11 Penjahat Tewas Ditembak Polisi

Siti Yona Hukmana    •    Jumat, 13 Jul 2018 16:14 WIB
kriminalitas jalanan
11 Penjahat Tewas Ditembak Polisi
Kabid Humas Polda Metro Jaya Kombes Raden Prabowo Argo Yuwono. Foto: Medcom.id/Siti Yona Humana

Jakarta: Ditreskrimum Polda Metro Jaya meringkus 1.484 penjahat dalam sepekan. Yaitu, 6 Juli hingga 12 Juli 2018.

Kabid Humas Polda Metro Jaya Kombes Argo Yuwono menyebut 11 orang tewas saat dilakukan penangkapan oleh petugas kepolisian.

"Sebanyak 11 orang ini kita lakukan tindakan tegas dan terukur karena dia membahayakan petugas dan korban," kata Argo di Mapolda Metro Jaya, Jalan Jenderal Sudirman, Senayan, Jakarta Selatan, Jumat, 13 Juli 2018.

Argo menambahkan 1.484 orang itu terindikasi dari 532 kasus kejahatan di beberapa wilayah. Di antaranya, Jakarta Pusat, Jakarta Utara, Jakarta Barat, Jakarta Selatan, Jakarta Timur, Tangerang Kota, Bekasi Kota, Depok, Tangerang Selatan, Tanjung Priok dan Bandara Soetta.

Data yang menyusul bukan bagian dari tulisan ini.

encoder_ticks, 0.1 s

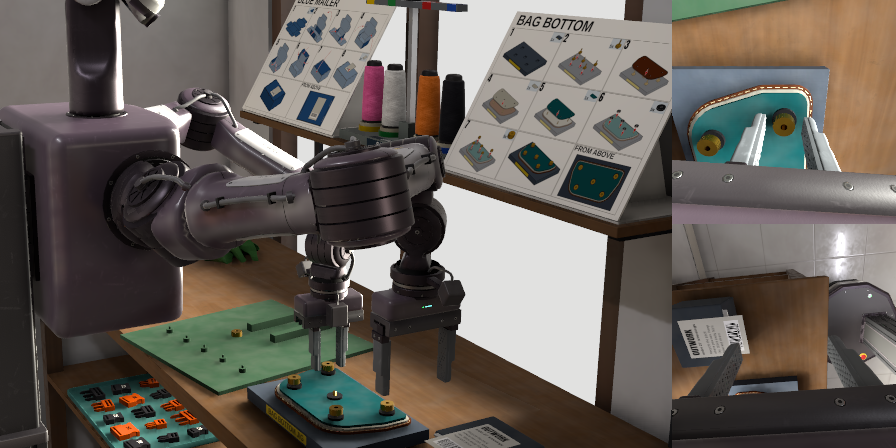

"Kasusnya, ada jambret, begal, penucurian rumah kosong (rusong), penganiayaan dan curian motor (curanmor)," ungkap Argo.

Baca: Narkoba Mengakselerasi Tindakan Kriminal

Dia melanjutkan dari 1.484 yang diamankan, sebanyak 247 orang dilakukan penahanan. Sementara lainnya dilakukan pembinaan. "Setelah diamankan, kita melakukan penyidikan kita pilah-pilah mana yang ada unsur pidananya begitu. Nah, 247 ada unsur pidananya namun 1.237 dibina karena tidak terdapat unsur pidana," terangnya.

Sebanyak 1.237 ini, kata dia, hanya selaku menakut-nakuti masyarakat. Maka, Argo akan menyerahkan ke Dinas Sosial (Dinsos) untuk dilakukan pembinaan.

"Kita berikan kepada Dinas Sosial, yang KTP-nya eggak punya, kemudian juga tempat tinggalnya enggak jelas. Kita serahkan  kepada Dinsos untuk dilakukan tindak lanjut," beber Argo.

Penangkapan ribuan penjahat ini dilakukan dalam operasi kewilayahan mandiri Polda Metro Jaya. Ia mengapresiasi semua jajaran yang telah bertugas dengan baik.

"Jadi dari Polda Metro Jaya, terutama pak Kapolda (Irjen Pol Idham Azis) mengapresiasi kepada polres jajaran dari rektorat reserse umum yang telah melakukan kegiatan operasi ini," pungkasnya.